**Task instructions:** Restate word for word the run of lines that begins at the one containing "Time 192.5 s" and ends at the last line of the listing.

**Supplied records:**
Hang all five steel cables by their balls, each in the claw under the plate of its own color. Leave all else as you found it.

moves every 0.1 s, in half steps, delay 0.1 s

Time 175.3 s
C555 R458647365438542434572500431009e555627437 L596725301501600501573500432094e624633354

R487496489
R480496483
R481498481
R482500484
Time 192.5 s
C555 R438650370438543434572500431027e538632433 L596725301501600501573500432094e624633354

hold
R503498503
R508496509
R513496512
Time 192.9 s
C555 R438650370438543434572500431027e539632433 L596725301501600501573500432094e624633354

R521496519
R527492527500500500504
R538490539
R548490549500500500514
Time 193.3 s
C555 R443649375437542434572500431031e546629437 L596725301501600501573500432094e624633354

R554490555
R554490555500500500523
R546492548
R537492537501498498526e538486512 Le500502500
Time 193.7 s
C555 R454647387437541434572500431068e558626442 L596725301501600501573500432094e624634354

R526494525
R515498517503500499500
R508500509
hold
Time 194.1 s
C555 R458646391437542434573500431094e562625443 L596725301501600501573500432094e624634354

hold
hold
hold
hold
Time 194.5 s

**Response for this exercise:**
Time 192.5 s
C555 R438650370438543434572500431027e538632433 L596725301501600501573500432094e624633354

hold
R503498503
R508496509
R513496512
Time 192.9 s
C555 R438650370438543434572500431027e539632433 L596725301501600501573500432094e624633354

R521496519
R527492527500500500504
R538490539
R548490549500500500514
Time 193.3 s
C555 R443649375437542434572500431031e546629437 L596725301501600501573500432094e624633354

R554490555
R554490555500500500523
R546492548
R537492537501498498526e538486512 Le500502500
Time 193.7 s
C555 R454647387437541434572500431068e558626442 L596725301501600501573500432094e624634354

R526494525
R515498517503500499500
R508500509
hold
Time 194.1 s
C555 R458646391437542434573500431094e562625443 L596725301501600501573500432094e624634354

hold
hold
hold
hold
Time 194.5 s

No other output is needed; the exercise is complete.